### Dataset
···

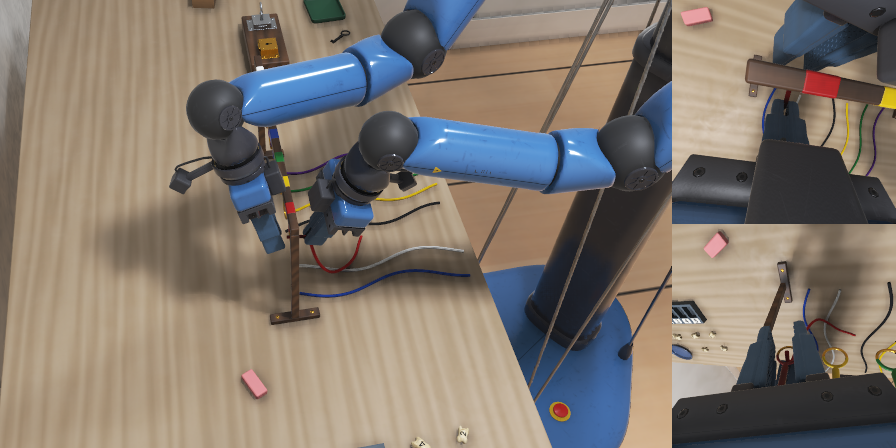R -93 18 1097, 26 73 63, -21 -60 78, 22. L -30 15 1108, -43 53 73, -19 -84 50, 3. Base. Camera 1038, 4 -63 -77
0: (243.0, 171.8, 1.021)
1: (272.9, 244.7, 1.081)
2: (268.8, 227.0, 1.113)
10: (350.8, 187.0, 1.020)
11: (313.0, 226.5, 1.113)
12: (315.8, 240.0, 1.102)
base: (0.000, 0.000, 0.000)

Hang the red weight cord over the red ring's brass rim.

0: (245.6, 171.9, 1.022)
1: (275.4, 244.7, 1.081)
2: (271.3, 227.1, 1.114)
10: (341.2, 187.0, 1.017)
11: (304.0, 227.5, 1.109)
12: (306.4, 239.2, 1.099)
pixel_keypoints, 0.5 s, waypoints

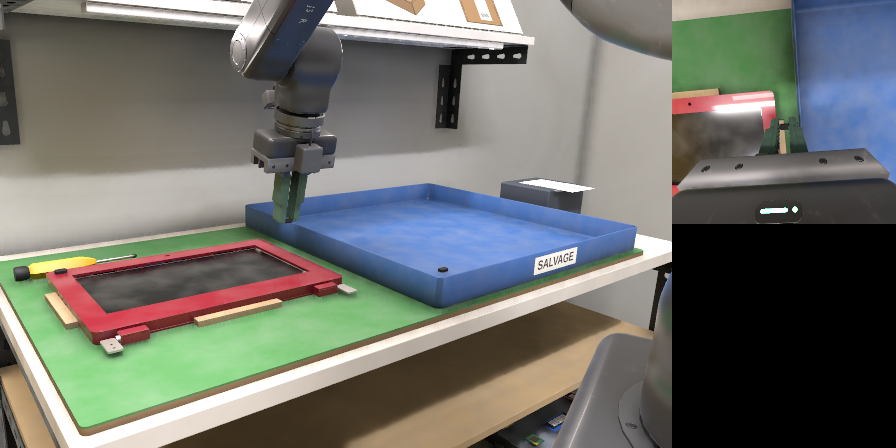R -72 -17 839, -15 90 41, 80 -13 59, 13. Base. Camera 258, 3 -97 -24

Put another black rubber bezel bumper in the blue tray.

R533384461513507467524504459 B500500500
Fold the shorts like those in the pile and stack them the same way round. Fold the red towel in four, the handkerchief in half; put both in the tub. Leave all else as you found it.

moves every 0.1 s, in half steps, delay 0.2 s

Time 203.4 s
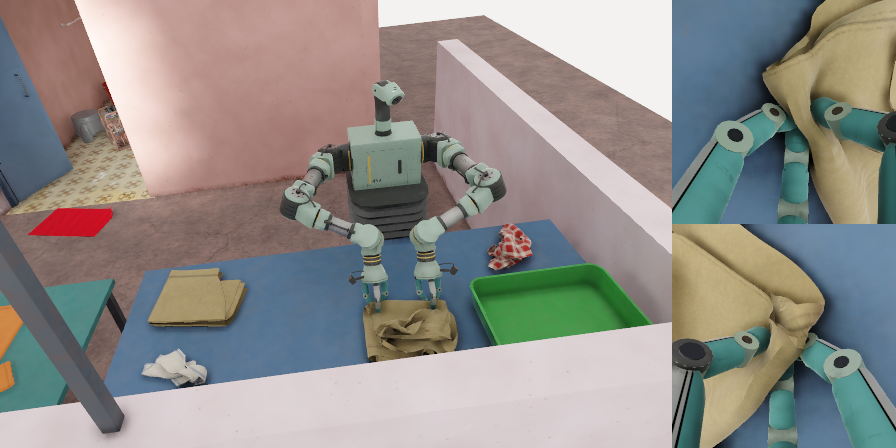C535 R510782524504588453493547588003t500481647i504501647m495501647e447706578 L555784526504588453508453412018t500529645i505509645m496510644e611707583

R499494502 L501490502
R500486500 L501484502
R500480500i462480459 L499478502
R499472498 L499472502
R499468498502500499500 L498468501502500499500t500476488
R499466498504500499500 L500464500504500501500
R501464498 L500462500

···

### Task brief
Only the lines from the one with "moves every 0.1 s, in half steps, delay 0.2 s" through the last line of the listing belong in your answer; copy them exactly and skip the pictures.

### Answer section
moves every 0.1 s, in half steps, delay 0.2 s

Time 203.4 s
C535 R510782524504588453493547588003t500481647i504501647m495501647e447706578 L555784526504588453508453412018t500529645i505509645m496510644e611707583

R499494502 L501490502
R500486500 L501484502
R500480500i462480459 L499478502
R499472498 L499472502
R499468498502500499500 L498468501502500499500t500476488
R499466498504500499500 L500464500504500501500
R501464498 L500462500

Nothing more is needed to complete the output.